The man behind the counter says, "The 18 holes of golf is no problem, but all of the caddies are out on the course. What I will do for you is this: We just received 8 brand new robot golf caddies. If you're willing to take one with you out on the course and come back and tell me how well it works, your round of golf is on me today."

The golfer obviously accepted the man's offer. He approached the first tee, looked at the fairway and said to himself, "I think my driver will do the job."

The robot caddie turned to the man and said, "No sir.. Use your 3 wood. A driver is far too much club for this hole." Hesitantly, the golfer pulled out his 3 wood, made good contact with the ball, and the ball landed about 10 feet to the right front of the hole on the green.

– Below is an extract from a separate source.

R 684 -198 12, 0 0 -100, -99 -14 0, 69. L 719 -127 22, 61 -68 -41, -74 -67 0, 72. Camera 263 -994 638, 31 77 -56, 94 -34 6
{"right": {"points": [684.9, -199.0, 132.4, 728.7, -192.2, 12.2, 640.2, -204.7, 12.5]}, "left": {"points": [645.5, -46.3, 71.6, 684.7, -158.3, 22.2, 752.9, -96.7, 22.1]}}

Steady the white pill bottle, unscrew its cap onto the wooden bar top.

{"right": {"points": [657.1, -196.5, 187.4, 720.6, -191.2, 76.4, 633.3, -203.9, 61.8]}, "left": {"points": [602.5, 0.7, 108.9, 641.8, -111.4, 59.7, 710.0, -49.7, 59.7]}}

The golfer, delighted, turned to the robot and thanked him for his assistance. As the golfer pulled out his putter he said, "I think this green is gonna break left to right." The robot then again spoke up and said, "No sir. I do believe this green will break right to left."

Thinking about the last time the robot corrected his prediction, he decided again to listen to the machine. He made his putt and birdied the hole thanks to the robot and his advice. But his luck didn't end there. His entire game was the best game he ever played, thanks to the assistance of the new robot golf caddie.

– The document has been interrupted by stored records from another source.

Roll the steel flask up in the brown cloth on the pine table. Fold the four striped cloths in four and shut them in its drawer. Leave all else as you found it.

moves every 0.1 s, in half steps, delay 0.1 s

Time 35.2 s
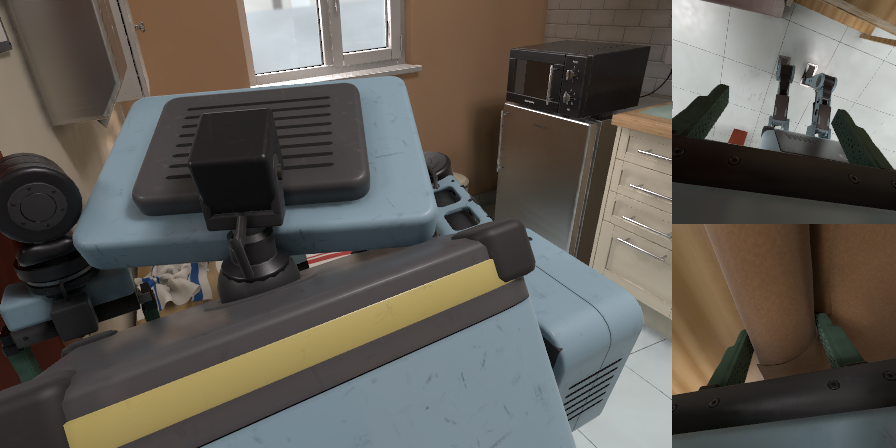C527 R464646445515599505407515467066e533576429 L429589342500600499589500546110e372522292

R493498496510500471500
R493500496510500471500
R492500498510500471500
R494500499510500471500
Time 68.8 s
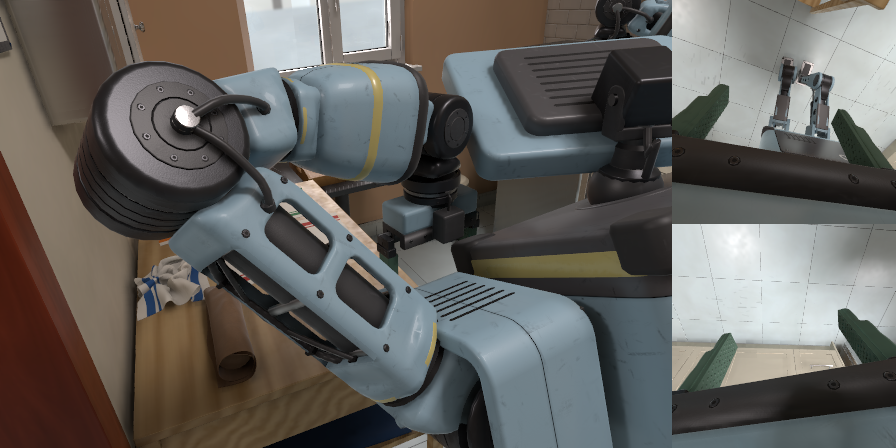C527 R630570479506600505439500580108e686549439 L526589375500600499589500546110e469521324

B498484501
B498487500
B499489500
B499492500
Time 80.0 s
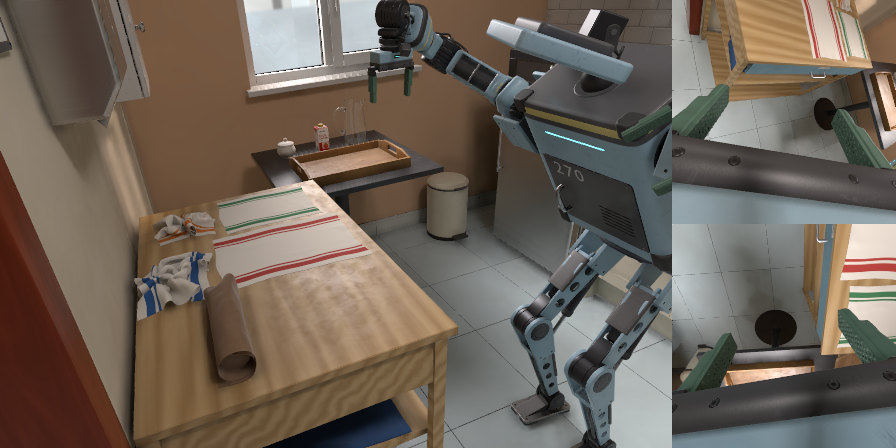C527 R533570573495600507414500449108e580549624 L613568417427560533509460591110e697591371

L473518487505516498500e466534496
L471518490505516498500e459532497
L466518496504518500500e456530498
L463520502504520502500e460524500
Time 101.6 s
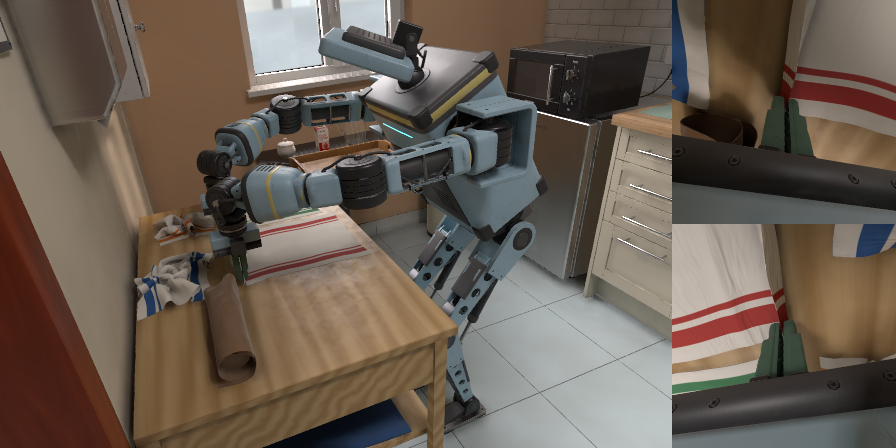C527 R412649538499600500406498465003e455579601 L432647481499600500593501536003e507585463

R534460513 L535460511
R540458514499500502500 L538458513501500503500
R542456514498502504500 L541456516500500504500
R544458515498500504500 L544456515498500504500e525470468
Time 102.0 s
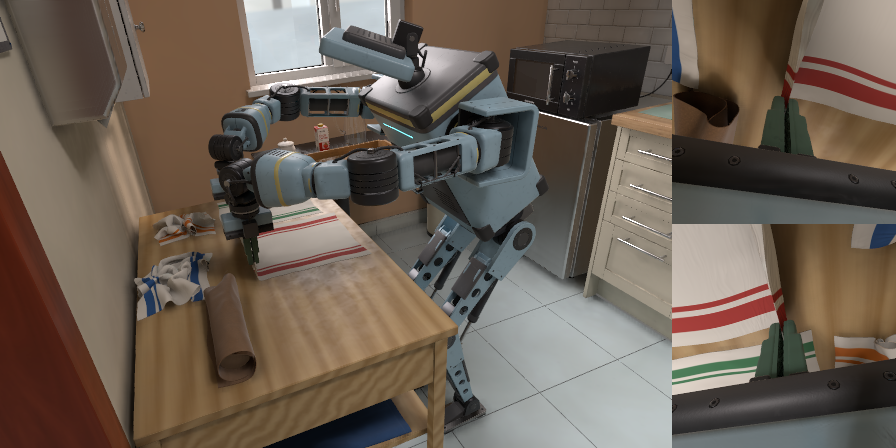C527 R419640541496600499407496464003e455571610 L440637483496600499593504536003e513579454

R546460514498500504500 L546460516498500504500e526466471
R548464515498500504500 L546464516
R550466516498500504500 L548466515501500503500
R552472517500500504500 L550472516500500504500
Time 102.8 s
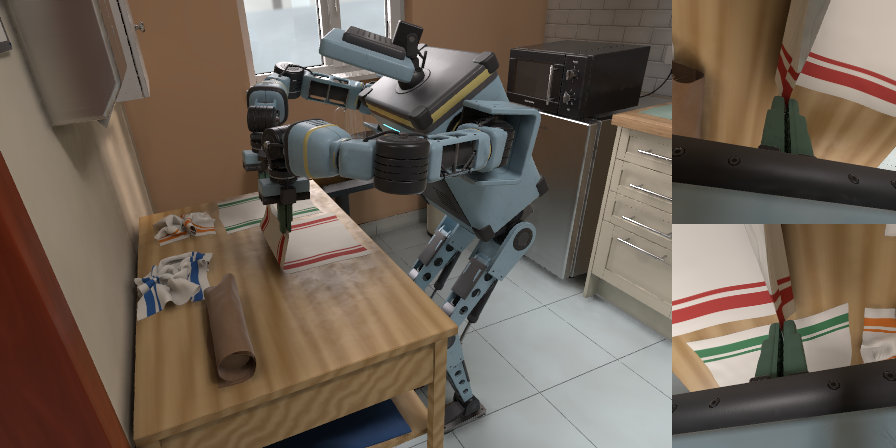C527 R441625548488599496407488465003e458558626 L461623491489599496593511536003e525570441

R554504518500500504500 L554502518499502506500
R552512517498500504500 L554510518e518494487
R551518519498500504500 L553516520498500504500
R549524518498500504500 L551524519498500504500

Upon returning to the clubhouse, the man behind the counter asked, "How was your game ?" The golfer stated, "It was, by far, the BEST game I ever played. Thank you very much for letting me take one of your robots. See you next week."

A week passed, and excited, the golfer returned to the pro shop. Upon entering, he turned to the man behind the counter and said, "I would like 18 holes of golf and one of those robot golf caddies, please."

The gentleman from behind the counter turned to the man and said, "Well the 18 holes is no problem. However, we had to get rid of the robots. We had too many complaints."

"COMPLAINTS? Who in the heck could've complained about those robots? They were incredible"

The man sighed and said, "Well, it wasn't their performance. It was that they were made of shiny silver metal, and the sun reflecting off them was blinding to other golfers on the fair way."

The golfer said, "So then why didn't you just paint them black?"

The man nodded sadly and replied, "We did. Then four of 'em didn't show up for work, two filed for welfare, one of them robbed the pro shop, and the other thinks he's the President."